Missouri Builders complains that its judgment, which included prejudgment interest at 14% per annum, bears only 9% post-judgment interest. This differential, especially as explained by reference to the trial colloquy above, does not belie careful consideration or shock our sense of justice. We find support in Fru-Con/Fluor Daniel Joint Venture v. Corrigan Bros., Inc., 154 S.W.3d 330 (Mo.App.2004), a § 431.180 case where the judgment provided 18% prejudgment interest, but only 9% post-judgment interest. In rejecting the creditor’s complaint, the Eastern District found “that the trial court was well within its discretion to set the interest rate in such fashion.” Id. at 339. Point denied.

Point II — Attorney Fees

During the § 431.180 colloquy at trial, Missouri Builders told the court that 14% prejudgment interest would not cover all of its attorney fees. It asked for more fees and offered supporting evidence, but the court declined to award it more money. Missouri Builders claims this was an abuse of discretion. We disagree.

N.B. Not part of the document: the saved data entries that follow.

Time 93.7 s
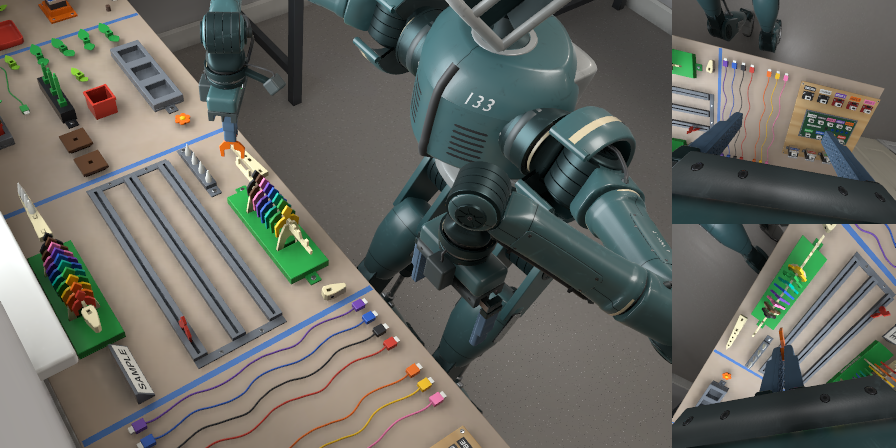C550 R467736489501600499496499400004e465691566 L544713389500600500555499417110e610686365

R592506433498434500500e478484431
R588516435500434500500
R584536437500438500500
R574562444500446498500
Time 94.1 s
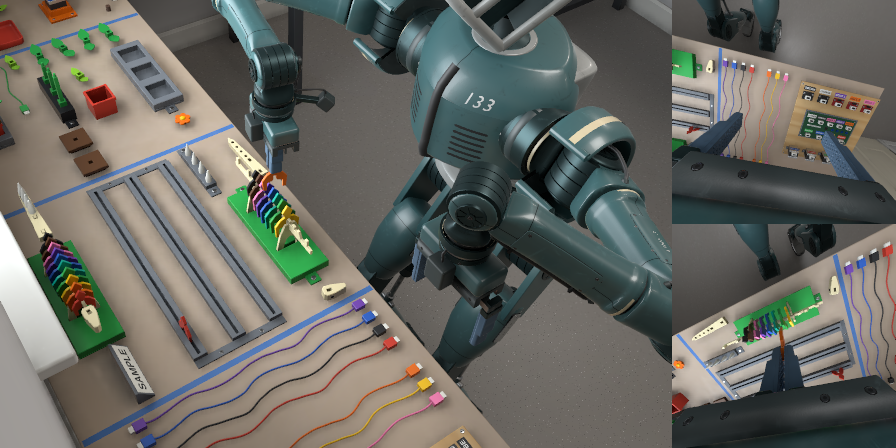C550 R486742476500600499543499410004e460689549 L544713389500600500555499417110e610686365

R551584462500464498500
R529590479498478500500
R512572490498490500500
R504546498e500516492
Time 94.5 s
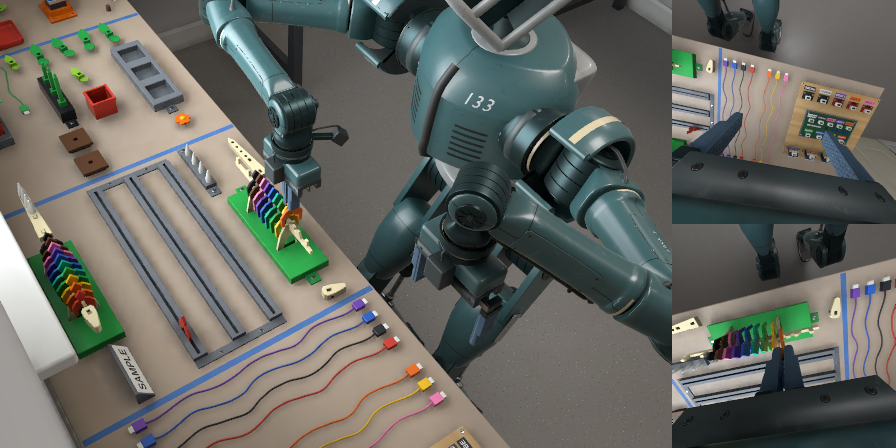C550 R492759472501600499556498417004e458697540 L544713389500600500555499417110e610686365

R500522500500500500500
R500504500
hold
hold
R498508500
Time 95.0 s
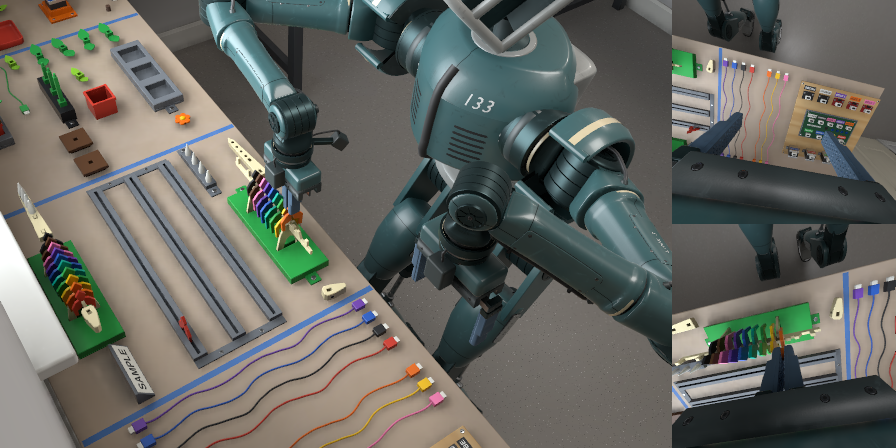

The trial court was an expert on attorney fees. Tate v. AutoZoners, L.L.C., 363 S.W.3d 179,182 (Mo.App.2012). Awarding reasonable attorney fees to the various Respondents involved a balancing of factors which the trial judge, who had handled the case for years, was in the best position to weigh. The abuse of discretion standard gives us little room to second guess, even if we were so inclined, which we are not. The trial court might have been more generous to Missouri Builders, but we cannot condemn its considered decision as abuse of discretion. Point denied.

*478 Conclusion

We affirm the judgment. Motions taken with the case and not previously ruled are denied.

NANCY STEFFEN RAHMEYER, P.J. and WILLIAM W. FRANCIS, JR., C.J., concur.

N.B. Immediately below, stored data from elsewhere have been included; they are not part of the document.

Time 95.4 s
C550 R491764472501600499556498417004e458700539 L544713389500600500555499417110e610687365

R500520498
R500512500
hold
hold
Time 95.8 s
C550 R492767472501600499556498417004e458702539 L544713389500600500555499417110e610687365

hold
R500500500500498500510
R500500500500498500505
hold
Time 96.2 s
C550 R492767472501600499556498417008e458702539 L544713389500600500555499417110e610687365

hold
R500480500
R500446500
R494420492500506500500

. Also called the Private Prompt Payment Act. Statutory citations are to RSMo 2000.

. By its terms, § 429.050 limits the “complete” priority noted in DeGeorge to "build-tags, erections or improvements for which [lienable items] were furnished or the work was done....”

. A federal judge handling title insurance litigation involving Majestic Pointe recently agreed that "[ujnder Missouri law, the mechanics' liens in this case relate back' to the commencement of construction....” Fid. Nat. Title Ins. Co. v. Captiva Lake Investments, LLC, 941 F.Supp.2d 1121, 1127 (E.D.Mo. 2013).